The interval between adjacent particles is 0.1 to 20 μm. With this range of spacing for the ductile metal reinforcement phase in the continuous amorphous matrix, the shear deformation band over the entire deformed volume in the composite at a strain rate of about 10 ⁻⁴ to 10 ⁻³ / sec. Are evenly distributed. In order to obtain the best mechanical properties as a composite, the particle spacing is preferably 1 to 10 μm.

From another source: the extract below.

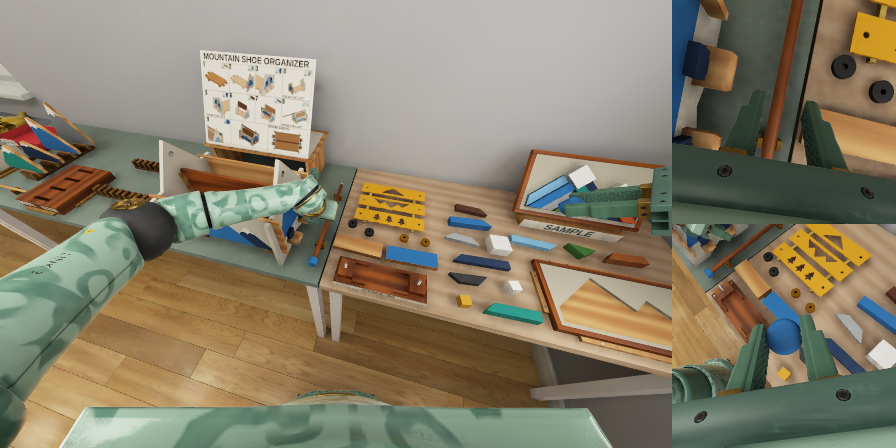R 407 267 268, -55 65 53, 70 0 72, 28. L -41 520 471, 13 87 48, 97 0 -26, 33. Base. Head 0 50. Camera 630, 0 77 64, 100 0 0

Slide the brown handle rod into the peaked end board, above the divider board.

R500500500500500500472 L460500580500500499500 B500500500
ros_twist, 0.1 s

  The volume fraction of ductile metal particles in the amorphous matrix is also important. In order to improve the mechanical properties most, the ductile particles are desirably 5 to 50% by volume, and most desirably 15 to 35% by volume. If the ratio of the ductile crystalline metal phase is too small, the effect on the properties is reduced, and the properties of the amorphous metal phase are hardly improved. On the other hand, if the proportion of the second phase is too large, the property becomes dominant and the useful property of the amorphous phase cannot be utilized.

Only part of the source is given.